What a bunch of egoistic baloney. At least in my crystal clear sober state, I can see that now. Even if I would rather not see it. Even if seeing myself is sometimes seriously off putting. At least I know what I’m dealing with on the reality front.
What I struggle with is the fear of being exactly where I am, exactly as I am, and not faking otherwise, not pushing the proverbial envelope. What I suspect a lot of us become addicted to first is not the substance, it’s the facade, the mask, the false narrative we want others to believe about us, about the stories we tell about our lives. That’s where the sickness hides - inside all the expectations of who and what we are supposed to be, do, and achieve, and what we are willing to lie about (even to ourselves, especially to ourselves) to pretend we’ve got it all figured out.

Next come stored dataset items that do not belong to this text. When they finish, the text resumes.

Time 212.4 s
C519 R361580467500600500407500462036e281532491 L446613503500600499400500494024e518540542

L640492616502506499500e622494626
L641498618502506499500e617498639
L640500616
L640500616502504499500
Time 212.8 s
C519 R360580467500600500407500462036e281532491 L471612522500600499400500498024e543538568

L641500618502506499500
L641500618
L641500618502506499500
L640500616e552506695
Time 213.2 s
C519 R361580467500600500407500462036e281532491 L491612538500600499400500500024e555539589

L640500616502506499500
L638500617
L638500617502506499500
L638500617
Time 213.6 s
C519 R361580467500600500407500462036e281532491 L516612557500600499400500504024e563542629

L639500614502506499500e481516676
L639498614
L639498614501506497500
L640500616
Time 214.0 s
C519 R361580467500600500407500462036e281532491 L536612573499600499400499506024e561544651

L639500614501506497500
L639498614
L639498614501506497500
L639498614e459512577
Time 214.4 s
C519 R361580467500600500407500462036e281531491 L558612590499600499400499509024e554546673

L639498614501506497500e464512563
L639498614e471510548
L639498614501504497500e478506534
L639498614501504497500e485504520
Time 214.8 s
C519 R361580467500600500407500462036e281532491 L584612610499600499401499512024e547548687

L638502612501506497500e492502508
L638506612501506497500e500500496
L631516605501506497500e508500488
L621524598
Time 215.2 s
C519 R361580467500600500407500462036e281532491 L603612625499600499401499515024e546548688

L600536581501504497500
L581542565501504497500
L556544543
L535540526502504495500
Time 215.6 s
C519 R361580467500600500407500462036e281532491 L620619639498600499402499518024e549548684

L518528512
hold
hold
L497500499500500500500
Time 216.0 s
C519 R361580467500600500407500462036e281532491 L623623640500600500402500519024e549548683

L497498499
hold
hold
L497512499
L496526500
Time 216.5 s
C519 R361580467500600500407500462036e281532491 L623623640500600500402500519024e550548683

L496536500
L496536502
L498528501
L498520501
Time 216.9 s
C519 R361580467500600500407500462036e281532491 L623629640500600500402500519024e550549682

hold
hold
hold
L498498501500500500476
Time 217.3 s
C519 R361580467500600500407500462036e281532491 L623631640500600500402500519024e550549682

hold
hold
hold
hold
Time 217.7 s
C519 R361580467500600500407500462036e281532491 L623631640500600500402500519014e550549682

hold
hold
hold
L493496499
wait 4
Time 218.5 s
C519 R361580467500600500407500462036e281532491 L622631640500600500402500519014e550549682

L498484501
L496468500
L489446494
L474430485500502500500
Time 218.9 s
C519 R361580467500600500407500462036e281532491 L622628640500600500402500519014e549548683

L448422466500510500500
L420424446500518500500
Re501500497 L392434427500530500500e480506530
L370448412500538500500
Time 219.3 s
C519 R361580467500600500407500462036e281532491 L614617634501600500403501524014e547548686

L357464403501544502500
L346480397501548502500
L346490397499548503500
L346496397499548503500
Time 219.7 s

That’s what makes the sickness hard to see. It’s hiding in plain sight on all our flowery self-improvement memes. What we crave is to get out of our messy needy gross honest selves and into a more cleaned up, presentable, pretty plastic version. And fast, please! Hurry up. Get this over with. Feel better now. If it hurts, cut it off. Alcohol numbs us but we want to be numb because otherwise the only way to get to the other side of the pain of being our basic complicated unsophisticated selves is to be with the pain for as long as it takes to stumble through it. No shortcuts. No bullshit. It is really fucking hard. But it is the only way to heal.
Yesterday, after a whole year of sober firsts, I was staring down the barrel of the holiday onslaught of emotions we are supposed to feel (jolly mostly, with a bunch of tinsel-tossed wonder thrown in there, too) and all of a sudden I was as fragile and helpless as that baby in a manger they sing about at the heart of this beautiful yet overwhelming season of miraculous light. Shivering. Cold. Tiny. New to all this. Full of a strange and cumbersome need without any way to communicate or ‘fix’ my pain, hunger, wildness, thirst. A small bundle of softly confused nerve endings. Unpredictable. Uncorrupted. Innocent. At almost 11 months into my sobriety, I felt like I was right smack at the beginning again. Flailing. Frightened by the magnitude of my own perplexing existence.
As we head into the holidays, I am taking my first sober Thanksgiving week really, really slow. I meditate and journal every morning. I walk everyday for one hour. I drink lots of water. Eat when I’m hungry, sleep when I’m tired. Therapy. Lots of crying. Lots of self-forgiveness and focus on peace. On gratitude and quieting the outside and inside noise. I mainly involve myself with activities that can be performed whilst wrapped head to toe in fuzzy blankets. As you can imagine, these activities are few.
Even as I type this I can hear a voice in my head telling me how pathetic this must sound. That I am a grown ass woman not a fragile baby, even if the truth is that being grown can sometimes feel as fragile as being born, when you are new. But I know where that cruel voice comes from now. It comes from the same exact place inside of me that wants nothing more than to see my addiction come raging back to life. Funny how fighting like hell for your own little life can look an awful lot like sitting in front of a fire not saying or doing or changing or fixing or decorating one goddamn thing.